David Botstein

First Person | David Botstein Courtesy of Frank Wojciechowski At the age of 60, David Botstein, microarray and genetics pioneer, is learning to play the cello. As a young man, Botstein seriously considered being a musician, but he knew the talent just wasn't there. "I did play the violin, badly," he admits. Yet his love of music is so ingrained--his brother, Leon, is music director for the American Symphony Orchestra--that even as an undergraduate at Harvard, he "ran with the musicians."

Jul 28, 2003
The Scientist Staff

First Person | David Botstein


Courtesy of Frank Wojciechowski

At the age of 60, David Botstein, microarray and genetics pioneer, is learning to play the cello. As a young man, Botstein seriously considered being a musician, but he knew the talent just wasn't there. "I did play the violin, badly," he admits. Yet his love of music is so ingrained--his brother, Leon, is music director for the American Symphony Orchestra--that even as an undergraduate at Harvard, he "ran with the musicians."

Botstein, who recently became head of Princeton's Lewis-Sigler Institute for Integrative Genomics, did not come to genetics easily. First it was engineering, then physics, then biochemistry. He found religion, so to speak, after reading the Molecular Basis of Evolution by nobelist Christian B. Anfinsen.

Botstein has no regrets. "I thought about [music] very seriously. It was pretty clear to me, being reasonable and objective about it, that I didn't have what it takes. There's nothing worse than going into something that [will be marred by] lifelong frustrations."

Tell us about your 'conversion' to biology.
It was just the time. I arrived at Harvard in 1959, just in time when Jim Watson was doing his number, saying how everything in biology would have to be reset to the beginning, and that you have to think of the flow of information from DNA to protein. And, I got caught up in that.

Where were you raised?
I was born in Switzerland, but I grew up in New York City. I came here when I was 7.

Are you a religious man?
No, it's 2003.

What do coworkers complain about you?
I talk too much.

Tell us about your connection with microarray technology.
Shortly after I arrived at Stanford ... Pat Brown [was making] these microarrays. We thought about how they could be used. The lowest hanging fruit, besides working with yeast on these things, was cancer. Pat and I made this joint lab, which we ran for 10 years.

Is the tag, "a don of yeast genetics," apt?
I think it is true. There is a very small group of people, of whom it's fair to count me in, who more or less, malice aforethought, produced the field. At a certain point in the early '70s, everyone was giving out free advice to young associate professors like myself. [They] said, "You need to do more than phages." We bet on yeast, and we won that bet.

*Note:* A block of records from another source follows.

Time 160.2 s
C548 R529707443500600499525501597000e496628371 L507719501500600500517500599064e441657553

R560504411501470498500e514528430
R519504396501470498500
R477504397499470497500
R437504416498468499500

What is your favorite paper?
This is like trying to choose among your children. I have a special fondness for the ones I did with my own hands. One of my favorites is a paper with [the late] Ira Herskowitz.1 Another paper is one that I am most famous for; it certainly was a paper that had impact.2 And the third, in which my role was a bit different, is about clustering of microarray data.3

What's the smartest thing you ever did?
I think it was to recognize, when I was still a relatively young guy, that I had to do something that I could do, and there was no point in doing something that I couldn't do. It just so happens that genetics worked perfectly for me; it was quantitative enough, and interesting, and I got in on the ground floor. What was the smart part about it, it was against conventional wisdom.

What was the dumbest?
I had a physicist who worked with me for a while, who was dealing with the problem of untangling DNA. He said there must be a way that the strands can pass through each other. I told him he was crazy, that you couldn't get the phosphodiesters apart. But in fact, his experiment could have led him to discover topoisomer-ases [enzymes that control and modify the topological states of cellular DNA]. It was a mistake I tried to learn from.

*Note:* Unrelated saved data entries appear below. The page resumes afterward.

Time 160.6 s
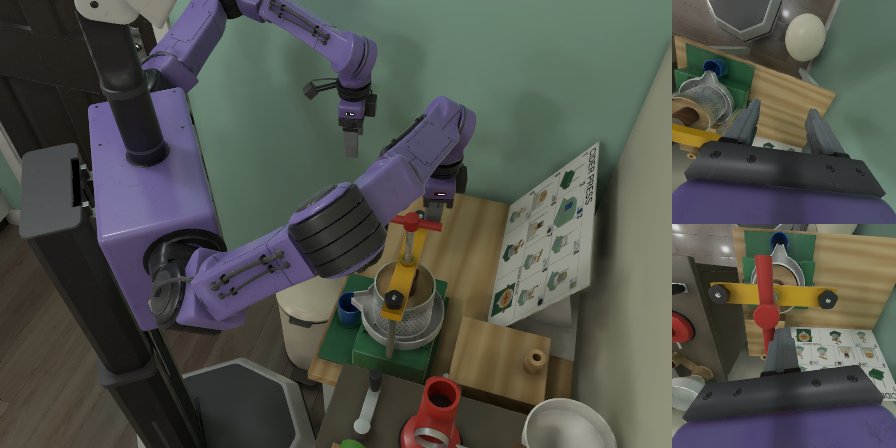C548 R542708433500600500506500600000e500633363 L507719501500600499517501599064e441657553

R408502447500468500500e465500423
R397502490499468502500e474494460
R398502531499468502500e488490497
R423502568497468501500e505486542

What goals do you have in your new job?
I want to try to do for the next generation what Jim Watson did for us. He said, "Don't worry about the details, follow the information." I want to say, "Don't worry about the molecular detail, worry about how it fits together." I want the institute ... [to take] a stab at the curriculum of the genomicist, or I would say general scientist of the future. We need more simulation and computational methods that allow you to look at the data set and ask, "What are the odds that that will arise on different models?" Most of my career, I've been heavily engaged in teaching. It's a suitable activity in this stage of my career.

What music do you have in your CD player now?
Bach's Cantata No. 4 (Christ lag in Todes Banden).

References
1. D. Botstein, I. Herskowitz, "Properties of hybrids between salmonella phage-p22 and coliphage lambda," Nature, 251:584-9, 1974.

2. D. Botstein et al., "Construction of a genetic-linkage map in man using restriction fragment length polymorphisms," Am J Hum Genet, 32:314-31, 1980.

3. M.B. Eisen et al., "Cluster analysis and display of genome-wide expression patterns," Proc Nat Acad Sci, 95:14863-8, 1998.